8. Gostkowski checks in at Gillette: It is commonplace toward the end of the regular season that players on injured reserve spend more time in the facility, almost as an extended check-in on their rehab, and that helped explain kicker Stephen Gostkowski's presence in the locker room last week. Gostkowski is back to working out after having left hip surgery in October and seemed to be in good spirits. Undrafted cornerback D'Angelo Ross, who landed on IR in the preseason, was another player whose presence was noted.
9. Patriots went to an old standby on 'Fat Friday': One of the fun things leading up to Saturday night's game against the Buffalo Bills was how the Patriots handled their weekly 'Fat Friday' routine. Knowing it was a big game, they relied on an old standby, with team nutritionist Ted Harper bringing in Chick-fil-A as the primary option.

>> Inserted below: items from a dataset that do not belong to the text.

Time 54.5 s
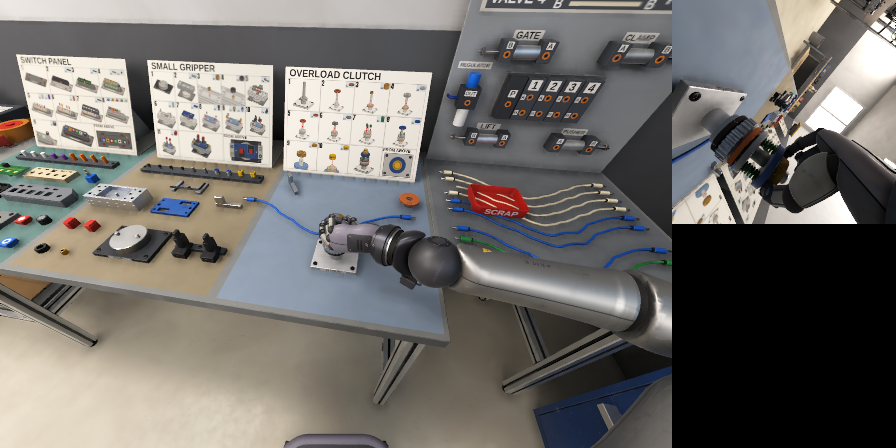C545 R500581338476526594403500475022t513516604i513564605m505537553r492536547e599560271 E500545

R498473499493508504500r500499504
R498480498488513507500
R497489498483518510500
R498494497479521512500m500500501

Who knew that in recent years the Patriots were 32-2 when Chick-fil-A was the pick?
10. Belichick to play a role in picking Hall of Famers: The Pro Football Hall of Fame announced the 38 finalists in consideration to be part of this year's Centennial Class this week, and one of the things that stood out to me is that Belichick is part of the panel that will help trim that list to a final 15 -- broken down into 10 seniors players, three contributors and two coaches. The Centennial Class is in addition to the regular Hall of Fame Class of 2020 of five modern-era candidates who will be chosen the day before Super Bowl LIV.